Kindly structure the report as follows:
- Title Page:
List of all team members, course number and section for which each member is registered, date on which the report was written
- Section I:
Algorithms (Search). This section should describe algorithms and data structures used for all four search strategies.
Answer questions like: what is a state? what is a node? are they the same or different in your implementations? What is the frontier?
Do you maintain an explored states list? How are repeated states detected and managed?
- Section II:
Algorithms (A* and Greedy BFS). This section should describe the heuristic(s) used for A* and Greedy BFS, for both the single dot and multiple-dot situations
Provide proof that the heuristics for A* are admissible
- Section III:
Results (Basic Pathfinding). For every algorithm in part 1, (DFS, BFS, Greedy, A*), and every one of the mazes,
(medium, big, open), give the maze screenshot with the computed path, the solution cost and the number of expanded nodes (12 cases total)
- Section IV:
Results (Search with multiple dots). For part 2, for each of three mazes (tiny, small, medium), give the solution screenshot, solution cost, and number of expanded nodes for your A* algorithm.
- Extra Credit:
If you have done any work which you think should get extra credit, describe it here
- Statement of Contribution:
Specify which team-member performed which task. You are encouraged to make this a many-to-many mapping, if applicable.

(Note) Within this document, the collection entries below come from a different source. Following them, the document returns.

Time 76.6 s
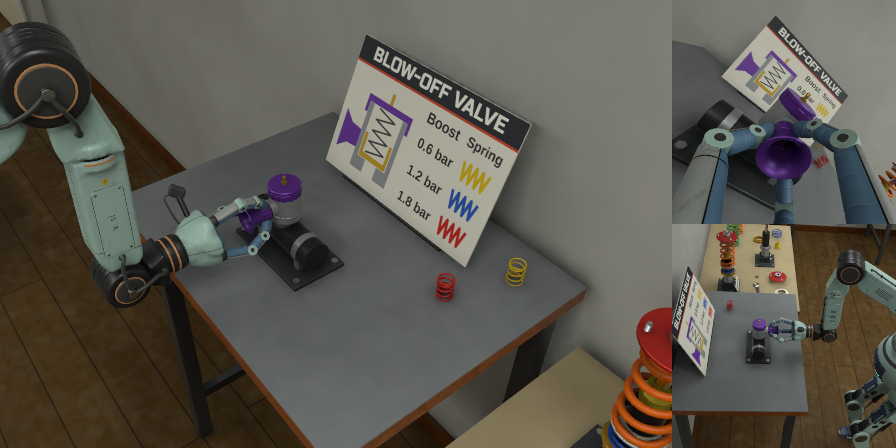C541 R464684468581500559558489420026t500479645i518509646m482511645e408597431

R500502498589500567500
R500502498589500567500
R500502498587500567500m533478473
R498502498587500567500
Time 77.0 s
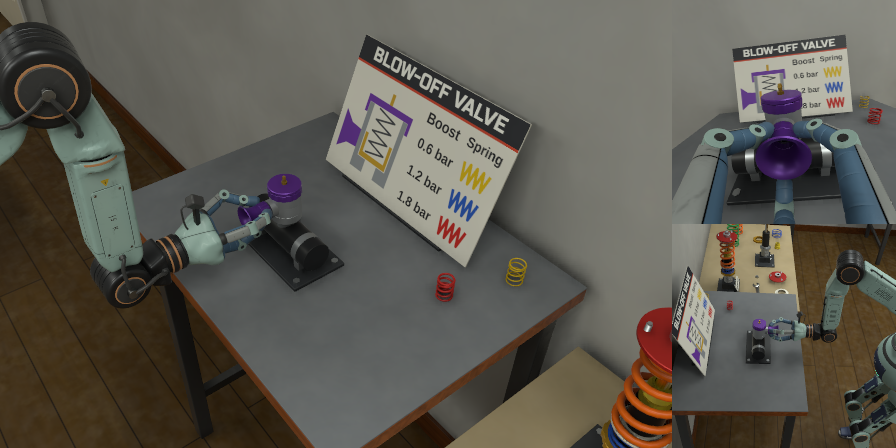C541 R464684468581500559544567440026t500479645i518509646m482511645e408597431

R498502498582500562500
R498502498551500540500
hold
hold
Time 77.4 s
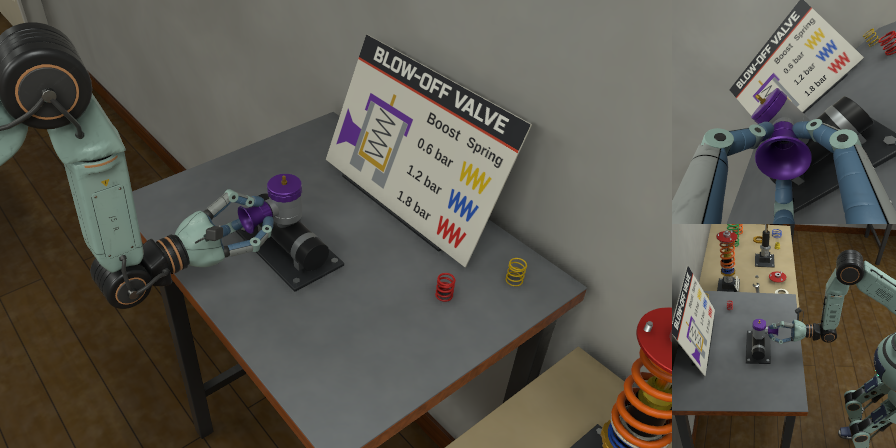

e.g., You can say that "Rahul and Jason both implemented the BFS function, their results were compared for debugging and Rahul's code was submitted.
Jason and Mark both implemented the DFS function, Mark's code never ran successfully, so Jason's code was submitted. Section I of the report was written by all 3 team members.
Section II by Mark and Jason, Section III by Rahul and Jason.".. and so on.
WARNING: You will not get credit for any solutions that you have obtained,
but not included in your report!
For example, you will lose points if your code prints out path cost and
number of nodes expanded on each input,
but you do not put down the actual numbers in your report.
Your report must be a formatted pdf document.
Pictures and example outputs
should be incorporated into the document.
Exception: items which are very large or unsuitable for inclusion in a pdf document
(e.g. videos or animated gifs) may be put on the web and a URL included in your report.
Extra credit:
We reserve the right to give bonus points for any advanced
exploration or especially challenging or creative solutions that you implement.
This includes, but is not restricted to, the extra credit suggestion given above.